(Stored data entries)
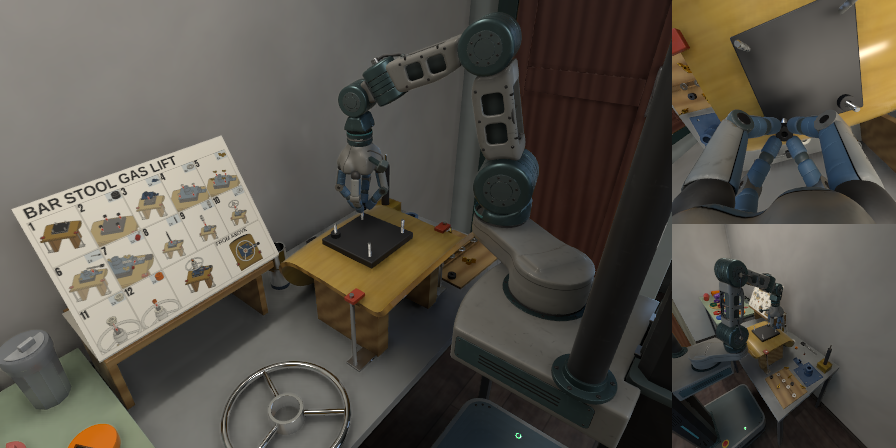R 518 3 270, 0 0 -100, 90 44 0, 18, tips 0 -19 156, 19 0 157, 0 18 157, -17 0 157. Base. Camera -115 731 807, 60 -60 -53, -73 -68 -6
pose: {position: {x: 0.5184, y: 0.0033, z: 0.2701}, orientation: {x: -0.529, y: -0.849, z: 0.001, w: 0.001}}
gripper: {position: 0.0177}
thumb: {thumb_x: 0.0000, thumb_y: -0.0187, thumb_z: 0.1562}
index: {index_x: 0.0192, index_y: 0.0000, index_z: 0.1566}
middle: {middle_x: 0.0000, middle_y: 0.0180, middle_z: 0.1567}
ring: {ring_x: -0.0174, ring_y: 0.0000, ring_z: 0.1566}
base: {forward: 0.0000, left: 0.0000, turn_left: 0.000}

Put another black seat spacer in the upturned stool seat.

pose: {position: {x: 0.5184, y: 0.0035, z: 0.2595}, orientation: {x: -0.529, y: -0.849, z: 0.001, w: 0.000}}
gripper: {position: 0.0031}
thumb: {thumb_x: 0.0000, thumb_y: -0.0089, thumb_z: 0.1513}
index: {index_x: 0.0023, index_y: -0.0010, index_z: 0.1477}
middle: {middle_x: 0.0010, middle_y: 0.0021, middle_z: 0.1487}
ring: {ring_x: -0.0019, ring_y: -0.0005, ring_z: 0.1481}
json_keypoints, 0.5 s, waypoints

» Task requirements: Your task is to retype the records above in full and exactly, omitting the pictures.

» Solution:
R 518 3 270, 0 0 -100, 90 44 0, 18, tips 0 -19 156, 19 0 157, 0 18 157, -17 0 157. Base. Camera -115 731 807, 60 -60 -53, -73 -68 -6
pose: {position: {x: 0.5184, y: 0.0033, z: 0.2701}, orientation: {x: -0.529, y: -0.849, z: 0.001, w: 0.001}}
gripper: {position: 0.0177}
thumb: {thumb_x: 0.0000, thumb_y: -0.0187, thumb_z: 0.1562}
index: {index_x: 0.0192, index_y: 0.0000, index_z: 0.1566}
middle: {middle_x: 0.0000, middle_y: 0.0180, middle_z: 0.1567}
ring: {ring_x: -0.0174, ring_y: 0.0000, ring_z: 0.1566}
base: {forward: 0.0000, left: 0.0000, turn_left: 0.000}

Put another black seat spacer in the upturned stool seat.

pose: {position: {x: 0.5184, y: 0.0035, z: 0.2595}, orientation: {x: -0.529, y: -0.849, z: 0.001, w: 0.000}}
gripper: {position: 0.0031}
thumb: {thumb_x: 0.0000, thumb_y: -0.0089, thumb_z: 0.1513}
index: {index_x: 0.0023, index_y: -0.0010, index_z: 0.1477}
middle: {middle_x: 0.0010, middle_y: 0.0021, middle_z: 0.1487}
ring: {ring_x: -0.0019, ring_y: -0.0005, ring_z: 0.1481}
json_keypoints, 0.5 s, waypoints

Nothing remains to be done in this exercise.